Hi @MCBirne , my copy of Excel doesn’t appear to have a stabw.n function , but looking it up, I gather that this is the stdev.p (Std Dev of population) function in my copy.
It seems that the “older” KNIME nodes all use the stdev.s (Std Dev of sample) function (STABW.S I think for your Excel). i.e. Column Aggregator, Math Formula, GroupBy
If you are using KNIME 5.4 (possibly KNIME 5.3 onwards), you can use the new Expression node to get the value you are looking for:
COLUMN_STDDEV
(column, ignore_nan, ddof)
Find the standard deviation of the values in a column, ignoring MISSING
values. If all values are MISSING
, the result is MISSING
.
The ignore_nan
option can be used to ignore NaN
values. If it is set to TRUE
, NaN
values are ignored, but if all values are NaN
, the result is MISSING
. If it is FALSE
, then NaN
values are not ignored and the result is NaN
if any value in the column is NaN
.
There is also an optional argument for the delta degrees of freedom (ddof) to use for the calculation. By default it is set to 0, but this can be changed to 1 to calculate the corrected sample standard deviation. See wikipedia:standard_deviation. Other integer values are also accepted.
Arguments
- column: The name of the column to aggregate
- ignore_nan: Whether to skip
NaN
values (defaults to FALSE
)
- ddof: The delta degrees of freedom to use (defaults to 0)

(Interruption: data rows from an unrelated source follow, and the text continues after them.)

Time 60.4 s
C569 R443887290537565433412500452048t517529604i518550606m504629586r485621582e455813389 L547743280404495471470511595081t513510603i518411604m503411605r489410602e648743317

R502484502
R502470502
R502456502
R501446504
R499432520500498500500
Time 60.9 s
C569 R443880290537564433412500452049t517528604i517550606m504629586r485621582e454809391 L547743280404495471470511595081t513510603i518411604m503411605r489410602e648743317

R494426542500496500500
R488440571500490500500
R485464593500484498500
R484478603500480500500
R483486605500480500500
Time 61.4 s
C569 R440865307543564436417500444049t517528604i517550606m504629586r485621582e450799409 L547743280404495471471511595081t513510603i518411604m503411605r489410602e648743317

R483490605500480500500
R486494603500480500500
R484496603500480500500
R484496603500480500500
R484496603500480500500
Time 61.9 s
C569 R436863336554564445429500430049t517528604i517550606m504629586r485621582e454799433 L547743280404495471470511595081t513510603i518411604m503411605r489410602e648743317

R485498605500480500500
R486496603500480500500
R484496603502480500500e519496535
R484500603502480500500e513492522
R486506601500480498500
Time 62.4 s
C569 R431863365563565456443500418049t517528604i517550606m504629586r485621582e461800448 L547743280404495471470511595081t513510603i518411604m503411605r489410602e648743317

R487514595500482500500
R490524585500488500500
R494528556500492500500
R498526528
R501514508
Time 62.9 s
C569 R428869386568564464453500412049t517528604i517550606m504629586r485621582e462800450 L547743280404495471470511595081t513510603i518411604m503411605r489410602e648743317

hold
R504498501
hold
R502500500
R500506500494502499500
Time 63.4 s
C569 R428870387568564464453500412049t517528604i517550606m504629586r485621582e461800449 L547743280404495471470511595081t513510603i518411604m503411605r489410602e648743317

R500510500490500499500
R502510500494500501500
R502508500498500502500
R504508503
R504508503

So if the optional third parameter is 0, it returns the value you want for the population (116.294), but if set to 1 it returns for the “sample” (121.46) as per the other KNIME nodes.
A couple of things to note.
- For column aggregation functions in the Expressions node, you specify the column name as a string literal e.g. “mycolumn”.
COLUMN_STDDEV("mycolumn")
If you attempt to write the column using the regular column name syntax for the Expressions node,
COLUMN_STDDEV($["mycolumn"])
this will be reported as a syntax error, which feels a little confusing at first.
- Unless your sample data is 10 rows or fewer, there is no point trying to test the column aggregation functions using the “Evaluate first 10 rows” button, since it will (as the name suggests) only use the first 10 rows in the calculation, leading to apparently incorrect (preview) results.
edit: btw, the expressions node will return the same value of course on every row. If you just want a single instance of the value, use the groupby node and simply group by the std dev column you just created to get back the single value (or you can use some other mechanism to remove the duplicated values)